Para entender o sucesso de O Ébrio, lembremos as palavras de Nelson Rodrigues (1912-1980): "ninguém faz nada em arte se lhe falta a dimensão de Vicente Celestino".1 Para o dramaturgo carioca, Celestino era uma espécie de arquétipo encarnado do artista popular. Pois o filme de Gilda permite justamente que essa figura chapliniana do cantor alcance seu ápice dramático como o bom médico que se torna o "ébrio" do título, o vagabundo errante de apelo tragicômico. A identificação do público é imediata, ainda mais porque o roteiro escrito por Gilda articula de modo feliz o melodrama, gênero industrial por excelência do cinema latino-americano, com parte de nossa tradição da comédia de costumes, tudo isso ambientado com cenários de forte apelo afetivo: a casa de subúrbio, o espaço paroquial, o auditório da rádio, o boteco do Manoel. Antes de tudo, O Ébrio é um sucesso de comunicação direta com as massas.

Tentando aproveitar os bons ventos, Gilda de Abreu e a Cinédia fecham acordo para um novo filme, Um Pinguinho de Gente (1949), interpretado pela atriz mirim Isabeli de Barros, sensação em O Ébrio. A produção é atribulada, as filmagens começam em 22 de Abril de 1947 e só terminam em 16 de fevereiro de 1948 (isso sem as tomadas extras). Após todo o processo de finalização, a película só estreou em 4 de Outubro de 1949. Descontados os problemas pessoais entre Gilda e Adhemar Gonzaga, estes números evidenciam o caráter problemático da industrialização do cinema no Brasil - a Cinédia, então a maior companhia realizadora do país, sustentava-se sobre um modo de produção frágil. Um Pinguinho de Gente demora tanto para ser lançado que, ao estrear, não vale o investimento. Gilda tenta ainda mais uma vez repetir o sucesso de O Ébrio, agora fora da Cinédia.
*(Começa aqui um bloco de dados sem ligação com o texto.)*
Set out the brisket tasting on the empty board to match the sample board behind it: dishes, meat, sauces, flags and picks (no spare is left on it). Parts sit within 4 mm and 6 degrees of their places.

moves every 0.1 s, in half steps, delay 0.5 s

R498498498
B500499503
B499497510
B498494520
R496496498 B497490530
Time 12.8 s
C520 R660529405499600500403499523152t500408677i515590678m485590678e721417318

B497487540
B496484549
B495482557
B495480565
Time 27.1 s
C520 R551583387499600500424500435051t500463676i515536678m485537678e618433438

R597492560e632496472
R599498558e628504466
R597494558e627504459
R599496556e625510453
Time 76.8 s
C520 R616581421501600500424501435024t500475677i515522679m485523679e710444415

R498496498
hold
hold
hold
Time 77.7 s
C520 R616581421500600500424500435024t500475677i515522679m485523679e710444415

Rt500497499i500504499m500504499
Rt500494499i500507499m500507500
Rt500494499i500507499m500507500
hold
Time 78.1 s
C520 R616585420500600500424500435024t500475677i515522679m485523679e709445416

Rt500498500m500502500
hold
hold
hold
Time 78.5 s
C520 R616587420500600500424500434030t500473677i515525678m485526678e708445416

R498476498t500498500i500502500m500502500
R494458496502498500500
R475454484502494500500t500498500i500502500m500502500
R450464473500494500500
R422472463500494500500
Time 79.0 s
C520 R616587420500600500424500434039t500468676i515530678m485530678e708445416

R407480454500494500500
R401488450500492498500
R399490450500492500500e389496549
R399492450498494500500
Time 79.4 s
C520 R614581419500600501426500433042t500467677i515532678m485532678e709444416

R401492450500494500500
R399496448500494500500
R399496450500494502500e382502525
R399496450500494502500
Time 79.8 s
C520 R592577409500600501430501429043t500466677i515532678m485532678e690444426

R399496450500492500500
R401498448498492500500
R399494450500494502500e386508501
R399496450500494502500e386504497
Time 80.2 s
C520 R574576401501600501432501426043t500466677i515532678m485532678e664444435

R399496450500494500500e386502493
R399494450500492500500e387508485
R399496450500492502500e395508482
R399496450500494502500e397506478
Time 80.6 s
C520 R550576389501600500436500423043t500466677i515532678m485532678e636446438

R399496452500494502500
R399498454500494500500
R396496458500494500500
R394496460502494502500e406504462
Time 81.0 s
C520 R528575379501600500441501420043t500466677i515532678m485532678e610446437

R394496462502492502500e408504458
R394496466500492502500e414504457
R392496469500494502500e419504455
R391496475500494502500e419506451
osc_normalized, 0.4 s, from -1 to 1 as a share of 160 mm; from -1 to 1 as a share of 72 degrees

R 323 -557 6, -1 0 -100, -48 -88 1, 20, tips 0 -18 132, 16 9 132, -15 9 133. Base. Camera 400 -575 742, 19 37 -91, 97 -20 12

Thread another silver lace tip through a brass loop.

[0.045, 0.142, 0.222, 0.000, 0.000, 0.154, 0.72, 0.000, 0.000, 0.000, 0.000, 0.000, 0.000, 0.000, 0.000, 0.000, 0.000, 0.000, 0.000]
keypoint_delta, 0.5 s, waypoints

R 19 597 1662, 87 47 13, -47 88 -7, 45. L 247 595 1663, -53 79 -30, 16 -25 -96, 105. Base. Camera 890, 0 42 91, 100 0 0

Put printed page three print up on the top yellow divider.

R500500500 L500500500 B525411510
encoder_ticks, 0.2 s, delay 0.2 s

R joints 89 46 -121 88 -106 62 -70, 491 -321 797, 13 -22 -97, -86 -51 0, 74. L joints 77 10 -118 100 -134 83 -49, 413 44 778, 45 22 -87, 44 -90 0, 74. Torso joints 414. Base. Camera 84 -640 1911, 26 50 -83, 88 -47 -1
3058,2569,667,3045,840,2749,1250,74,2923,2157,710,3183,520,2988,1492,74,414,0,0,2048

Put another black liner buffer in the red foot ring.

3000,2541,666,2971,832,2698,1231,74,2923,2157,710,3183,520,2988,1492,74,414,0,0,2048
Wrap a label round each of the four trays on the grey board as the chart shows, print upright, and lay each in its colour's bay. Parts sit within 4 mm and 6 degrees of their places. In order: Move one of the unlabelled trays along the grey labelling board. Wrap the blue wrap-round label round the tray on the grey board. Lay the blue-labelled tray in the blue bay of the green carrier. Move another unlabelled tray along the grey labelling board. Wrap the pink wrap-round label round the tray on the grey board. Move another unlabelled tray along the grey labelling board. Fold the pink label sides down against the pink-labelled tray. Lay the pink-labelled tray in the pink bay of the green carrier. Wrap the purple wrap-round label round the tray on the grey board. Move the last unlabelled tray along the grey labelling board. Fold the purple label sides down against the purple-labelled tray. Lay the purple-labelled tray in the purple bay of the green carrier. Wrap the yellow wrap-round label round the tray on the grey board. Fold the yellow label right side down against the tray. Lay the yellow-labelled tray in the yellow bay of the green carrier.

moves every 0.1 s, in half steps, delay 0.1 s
Coração Materno (1951) seguia a mesma receita: baseava-se numa canção famosa de Celestino e tinha ele próprio como astro. Aqui o fracasso se consuma: se o cinema sentimental de Gilda é um dos componentes do sucesso de O Ébrio, certamente pela dinâmica do enredo, em Coração Materno ele já não é mais bem aceito pela plateia que, no começo da nova década, já se acostuma ao padrão Vera Cruz e ao estilo mais solto das chanchadas da Atlântida.
Nota

1 Entrevista a Neila Tavares, Revista Ele & Ela, Fevereiro de 1975. Citado em: NUNES, Luiz Arthur. O Melodrama no Teatro de Nelson Rodrigues. Portal Brasileiro de Cinema, 2005.